RAPE AND SELECTIVE ABORTIONS

The Democratic Republic of Congo (DRC), theatre of war and a humanitarian catastrophe which has been up to 5.4 million course between 1998 and 2003, comes in second in this black list of the most dangerous countries for mainly because of the rape women who are practised.

A recent study by American researchers found that more than 400,000 women were raped there each year (see).

"The DRC figures are very revealing: an ongoing conflict, the use of rape as a weapon, the recruitment of women as soldiers which are also used as sexual slaves", note Clementina Cantoni, who works in Pakistan for the humanitarian program ECHO of the European Commission. "The fact that the Government is corrupt and that the rights of women are very low in the order of priorities mean that they very little, or no possibility of recourse to justice."

In Pakistan, they are primarily cultural, tribal and religious practices that affect women. According to the figures of the National Commission for the rights of man, a thousand of women and girls are victims each year as "crimes of honour".

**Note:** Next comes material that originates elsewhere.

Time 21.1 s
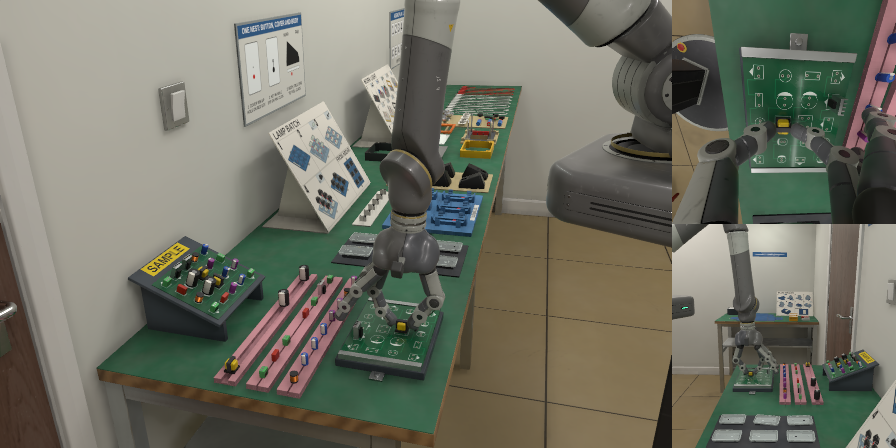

For its part, the India is stigmatized for the high number of "selective abortions" and infanticide. Because girls are considered as economic weight, families prefer abortion when they discover that the fetus is female.

The United Nations population Fund figure 50 million the number of "missing girls" India over the last hundred years. Recent studies suggest the figure of 12 million over the past 30 years.

Indian women are also very exposed to traffic in its different forms. In 2009, Madhukar Gupta, then Minister of the Interior, had put forward a figure of 100 million people, mainly women and girls, victims of trafficking (prostitution, forced labour, forced marriage).

"It is true that the South Asian in General, do not give value to their daughters, which is clearly in the evolution of the ratio boys/girls in India," said Meenakshi Ganguly, Director for Asia of the organization Human Rights Watch (HRW)

"This is in large part to a feudal tradition, where the wires were the heirs as well as those who had the burden of the elderly." "But since then, this is rooted in attitudes, and women are simply regarded as of lower," added.